- Winfield Township Winfield Township
- Coordinates: 43°25′43″N 85°23′36″W﻿ / ﻿43.42861°N 85.39333°W
- Country: United States
- State: Michigan
- County: Montcalm

Area
- • Total: 36.2 sq mi (94 km^{2})
- • Land: 35.4 sq mi (92 km^{2})
- • Water: 0.8 sq mi (2.1 km^{2})
- Elevation: 942 ft (287 m)

Population (2020)
- • Total: 2,279
- • Density: 64.4/sq mi (24.9/km^{2})
- Time zone: UTC-5 (Eastern (EST))
- • Summer (DST): UTC-4 (EDT)
- ZIP Codes: 49329 (Howard City) 49336 (Morley) 48850 (Lakeview) 49322 (Coral)
- FIPS code: 26-117-87880
- GNIS feature ID: 1627280
- Website: winfieldtownshipmi.gov

= Winfield Township, Michigan =

Winfield Township is a civil township of Montcalm County in the U.S. state of Michigan. As of the 2020 census, the township population was 2,279.

==Geography==
The township is in northwestern Montcalm County, bordered to the north by Mecosta County.

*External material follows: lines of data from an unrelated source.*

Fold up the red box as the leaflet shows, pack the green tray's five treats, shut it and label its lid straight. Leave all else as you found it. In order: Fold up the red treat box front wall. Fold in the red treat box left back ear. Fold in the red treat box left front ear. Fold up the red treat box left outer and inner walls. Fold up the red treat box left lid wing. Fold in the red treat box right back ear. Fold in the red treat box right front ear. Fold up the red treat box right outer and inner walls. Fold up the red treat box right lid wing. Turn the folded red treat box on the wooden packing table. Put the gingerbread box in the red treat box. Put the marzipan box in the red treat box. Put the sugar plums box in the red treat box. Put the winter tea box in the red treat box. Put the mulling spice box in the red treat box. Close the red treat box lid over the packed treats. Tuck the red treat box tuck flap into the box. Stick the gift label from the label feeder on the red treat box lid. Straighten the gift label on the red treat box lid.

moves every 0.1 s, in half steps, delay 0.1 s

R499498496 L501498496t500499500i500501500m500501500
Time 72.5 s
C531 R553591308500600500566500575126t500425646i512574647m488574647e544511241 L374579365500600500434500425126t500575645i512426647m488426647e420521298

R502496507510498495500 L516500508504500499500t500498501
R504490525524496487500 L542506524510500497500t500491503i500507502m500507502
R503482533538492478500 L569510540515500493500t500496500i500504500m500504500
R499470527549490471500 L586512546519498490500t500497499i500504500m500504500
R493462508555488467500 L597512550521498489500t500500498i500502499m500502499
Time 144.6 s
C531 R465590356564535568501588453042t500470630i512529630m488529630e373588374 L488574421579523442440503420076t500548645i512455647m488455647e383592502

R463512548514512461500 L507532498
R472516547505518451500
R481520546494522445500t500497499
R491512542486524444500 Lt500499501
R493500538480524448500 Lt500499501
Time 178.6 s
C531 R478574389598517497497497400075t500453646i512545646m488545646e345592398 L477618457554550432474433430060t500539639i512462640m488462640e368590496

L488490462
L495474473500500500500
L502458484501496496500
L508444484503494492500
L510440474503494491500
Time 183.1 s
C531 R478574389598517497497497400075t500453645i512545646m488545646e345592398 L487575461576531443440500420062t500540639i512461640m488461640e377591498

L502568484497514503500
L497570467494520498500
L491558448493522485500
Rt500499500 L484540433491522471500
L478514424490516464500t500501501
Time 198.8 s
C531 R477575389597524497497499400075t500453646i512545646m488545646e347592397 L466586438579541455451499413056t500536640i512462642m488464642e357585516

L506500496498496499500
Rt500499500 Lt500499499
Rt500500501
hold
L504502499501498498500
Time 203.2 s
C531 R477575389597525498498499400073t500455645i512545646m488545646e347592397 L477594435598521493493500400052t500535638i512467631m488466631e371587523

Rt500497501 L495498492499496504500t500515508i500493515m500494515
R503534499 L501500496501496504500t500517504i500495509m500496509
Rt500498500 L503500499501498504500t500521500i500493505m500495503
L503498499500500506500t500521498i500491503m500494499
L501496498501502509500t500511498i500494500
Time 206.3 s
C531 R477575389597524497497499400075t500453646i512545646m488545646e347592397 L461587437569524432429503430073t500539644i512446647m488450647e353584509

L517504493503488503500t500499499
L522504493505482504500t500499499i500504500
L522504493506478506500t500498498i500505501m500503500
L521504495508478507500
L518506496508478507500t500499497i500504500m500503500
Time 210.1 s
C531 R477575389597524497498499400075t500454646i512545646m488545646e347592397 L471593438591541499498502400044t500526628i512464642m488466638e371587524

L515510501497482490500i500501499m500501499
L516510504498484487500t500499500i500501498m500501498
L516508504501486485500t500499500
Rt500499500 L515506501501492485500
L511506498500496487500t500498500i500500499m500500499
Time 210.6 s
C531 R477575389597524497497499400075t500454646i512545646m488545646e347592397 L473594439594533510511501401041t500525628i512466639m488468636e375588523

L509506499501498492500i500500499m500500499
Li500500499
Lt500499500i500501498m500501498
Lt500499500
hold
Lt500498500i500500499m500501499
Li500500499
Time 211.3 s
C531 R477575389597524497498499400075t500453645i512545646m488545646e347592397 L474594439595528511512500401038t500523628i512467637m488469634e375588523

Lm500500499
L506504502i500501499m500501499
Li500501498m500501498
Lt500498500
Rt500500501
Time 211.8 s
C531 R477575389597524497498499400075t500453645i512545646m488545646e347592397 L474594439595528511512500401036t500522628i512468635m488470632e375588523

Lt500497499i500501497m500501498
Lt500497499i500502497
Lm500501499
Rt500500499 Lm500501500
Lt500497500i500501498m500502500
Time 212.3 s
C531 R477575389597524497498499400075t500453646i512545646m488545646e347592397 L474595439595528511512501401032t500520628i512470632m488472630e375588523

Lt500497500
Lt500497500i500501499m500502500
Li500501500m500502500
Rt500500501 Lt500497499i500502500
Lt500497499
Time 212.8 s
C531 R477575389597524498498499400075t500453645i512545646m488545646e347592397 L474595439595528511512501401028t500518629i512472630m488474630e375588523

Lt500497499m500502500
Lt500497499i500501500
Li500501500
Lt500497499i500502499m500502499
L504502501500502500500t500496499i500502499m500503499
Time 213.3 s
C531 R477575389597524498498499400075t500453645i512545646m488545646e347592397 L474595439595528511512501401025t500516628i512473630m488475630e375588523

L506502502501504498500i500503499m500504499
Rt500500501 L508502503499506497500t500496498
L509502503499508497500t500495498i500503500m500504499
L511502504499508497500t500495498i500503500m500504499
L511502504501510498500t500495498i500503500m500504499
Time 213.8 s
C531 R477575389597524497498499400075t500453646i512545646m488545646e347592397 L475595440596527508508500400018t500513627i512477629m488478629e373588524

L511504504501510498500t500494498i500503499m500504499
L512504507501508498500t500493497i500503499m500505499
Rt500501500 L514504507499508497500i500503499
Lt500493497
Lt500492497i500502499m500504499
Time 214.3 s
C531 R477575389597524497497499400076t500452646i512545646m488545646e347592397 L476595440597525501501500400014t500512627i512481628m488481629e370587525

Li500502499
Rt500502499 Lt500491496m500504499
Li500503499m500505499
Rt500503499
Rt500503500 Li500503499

State highway M-46 crosses the center of the township, leading east to Lakeview and west to U.S. Route 131 near Howard City.

According to the United States Census Bureau, the township has a total area of 36.2 sqmi, of which 35.4 sqmi are land and 0.8 sqmi, or 2.17%, are water. The township is drained to the west by tributaries of the Little Muskegon River, most notably Tamarack Creek, which crosses the center of the township.

=== Communities ===
Amble is an unincorporated community in the township on M-46 at . Located near the center of the township, the community was a station on the Pere Marquette Railroad and was platted and recorded by on July 8, 1886. A post office operated from February 5, 1887, until December 31, 1953. It was named in honor of Rev. Ole Amble, minister in the Danish Lutheran Church.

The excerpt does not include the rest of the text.